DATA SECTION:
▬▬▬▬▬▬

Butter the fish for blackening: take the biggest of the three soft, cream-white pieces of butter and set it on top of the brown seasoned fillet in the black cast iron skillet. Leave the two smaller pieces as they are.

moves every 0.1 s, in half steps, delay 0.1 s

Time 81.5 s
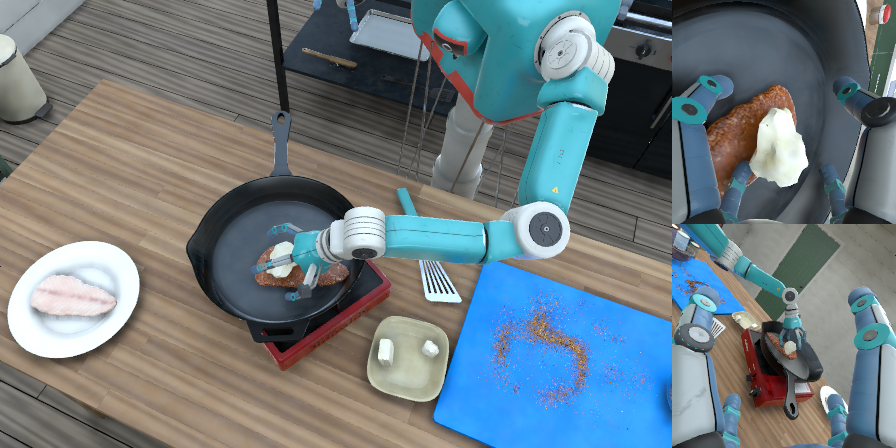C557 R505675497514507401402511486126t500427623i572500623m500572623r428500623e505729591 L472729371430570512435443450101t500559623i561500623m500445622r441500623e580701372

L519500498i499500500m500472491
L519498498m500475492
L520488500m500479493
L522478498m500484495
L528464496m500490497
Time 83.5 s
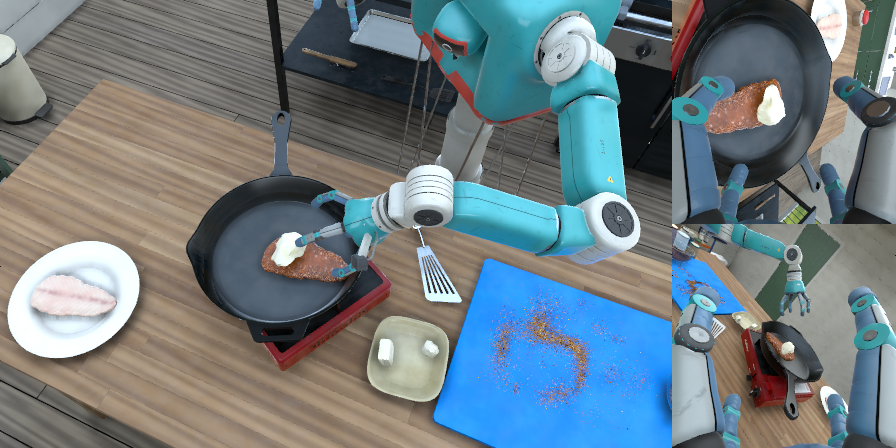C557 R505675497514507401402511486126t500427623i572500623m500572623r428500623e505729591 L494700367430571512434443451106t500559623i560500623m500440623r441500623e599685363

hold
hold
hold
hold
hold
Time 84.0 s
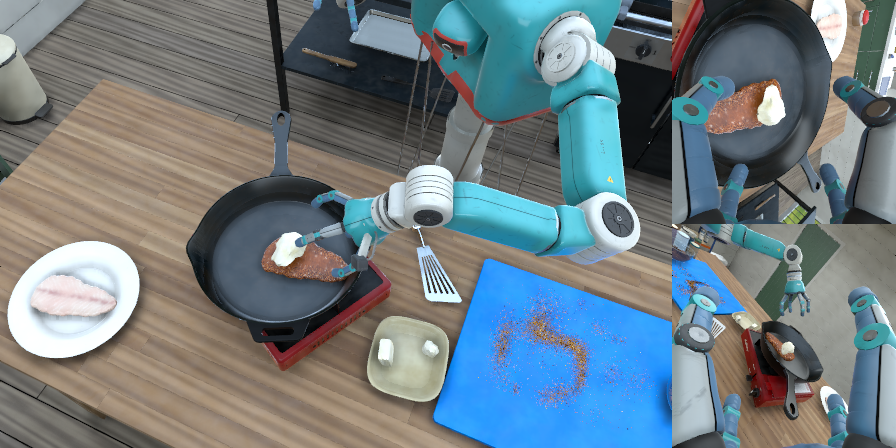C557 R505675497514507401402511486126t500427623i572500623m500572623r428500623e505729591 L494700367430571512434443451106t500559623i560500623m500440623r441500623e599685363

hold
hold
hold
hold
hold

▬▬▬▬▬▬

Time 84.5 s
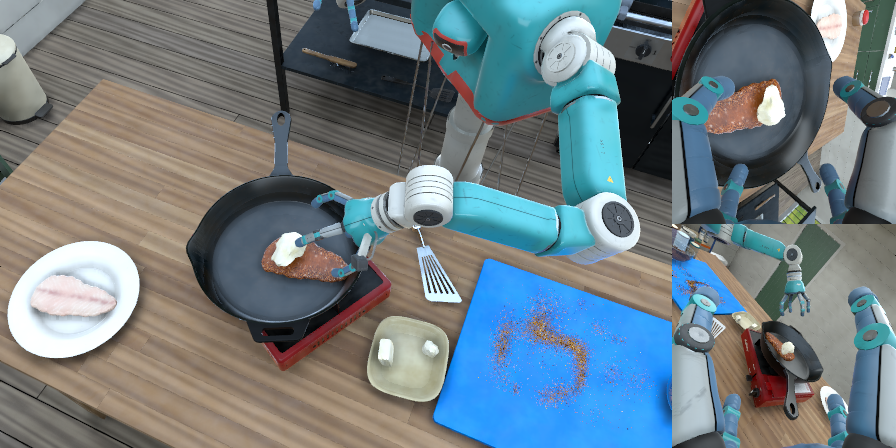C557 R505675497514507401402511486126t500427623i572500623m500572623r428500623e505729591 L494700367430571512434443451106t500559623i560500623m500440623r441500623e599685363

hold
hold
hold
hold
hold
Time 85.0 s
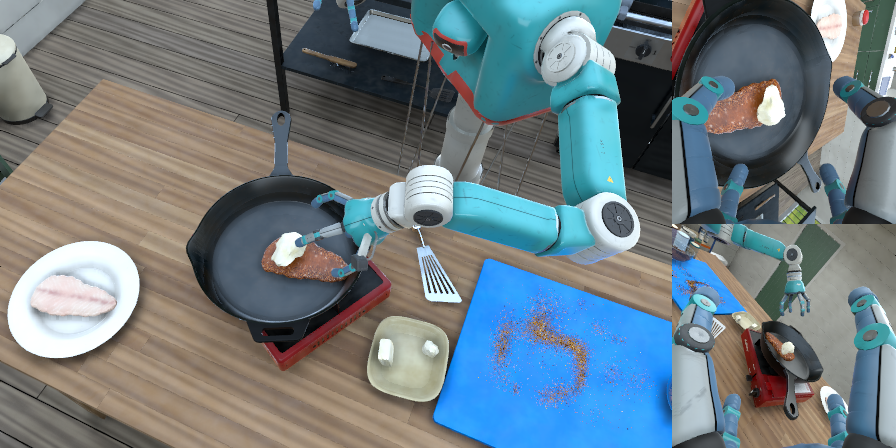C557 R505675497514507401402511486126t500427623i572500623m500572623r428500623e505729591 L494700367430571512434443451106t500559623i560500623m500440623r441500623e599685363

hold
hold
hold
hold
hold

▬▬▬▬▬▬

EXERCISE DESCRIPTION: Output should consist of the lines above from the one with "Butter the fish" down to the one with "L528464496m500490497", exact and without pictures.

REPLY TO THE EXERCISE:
Butter the fish for blackening: take the biggest of the three soft, cream-white pieces of butter and set it on top of the brown seasoned fillet in the black cast iron skillet. Leave the two smaller pieces as they are.

moves every 0.1 s, in half steps, delay 0.1 s

Time 81.5 s
C557 R505675497514507401402511486126t500427623i572500623m500572623r428500623e505729591 L472729371430570512435443450101t500559623i561500623m500445622r441500623e580701372

L519500498i499500500m500472491
L519498498m500475492
L520488500m500479493
L522478498m500484495
L528464496m500490497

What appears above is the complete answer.